An audible shrug. “I wish I knew.”
“Listen,” I said. “There’s something I need to tell you. I really screwed things up between us.”
“Don’t mention it.”
“No, it was stupid. I don’t care what Ennis thinks. Or Frank Dearborn, or any of those guys.”
“Yes, you do,” Neil said.
“I know. But I wish I didn’t.”
“Let it go,” Neil said. “Whatever you have against them, let it go.”
“Right,” I said. “As soon as you let Greg go.”
“As soon as he lets this war with his mother go.”
“Like that’ll happen any time soon.”
“We need to move on,” Neil said.
“Yeah,” I said. “I guess we do.”
And I would have. Or might have. Conceivably. But then I saw Frank Dearborn on the morning of the memorial service, and it all came back to me—the anger, the fear, the panic, the doubt, the envy and self-pity. Who was I trying to kid? I didn’t know a thing about Billy Chin. Yeah, we were friends, but only in the sense that we’d gone to the same school and hadn’t managed to become enemies, only in the sense that we used to talk once in a while, only in the sense that his name never made it onto the evergrowing list of things that pissed me off. But beyond that?

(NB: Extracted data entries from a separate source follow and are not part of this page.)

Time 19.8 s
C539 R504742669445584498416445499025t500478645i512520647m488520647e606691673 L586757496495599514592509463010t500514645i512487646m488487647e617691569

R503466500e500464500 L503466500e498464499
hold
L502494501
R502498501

I tried to conjure a picture of Billy in my mind, to reconstruct him with memories and anecdotes, but the best I could do as Karen and I got in the car and headed for the Academy that morning was to imagine a stick figure. Billy was skinny. He wore a blue suit. He played ping-pong and chess and was a member of the debate team. He ate rice for lunch and carried his books in a giant duffle bag. If I really thought about it, I could wrestle a few more details from the dim corners of my mind, but they were either too sketchy or tinged with regret to be of any use.
He scored summa cum laude on the National Latin Exam—or was I only making that up? He had an encyclopedic knowledge of breakfast cereal commercials from the 1980s—or was that someone else? He nearly threw up in biology lab when we first cut into our cat—or was that me?
“Are you okay?” Karen asked as we slowed to a stop at an intersection on the edge of the city. “You seem a little distracted.”
“I’m fine,” I said. “Just thinking about what I’ll say at the service.”
“You don’t have anything prepared?”
“Of course I do,” I lied, tapping my breast pocket as if my remarks were all mapped out and folded in quarters an inch away from my heart. “But I want to make sure I didn’t forget anything.”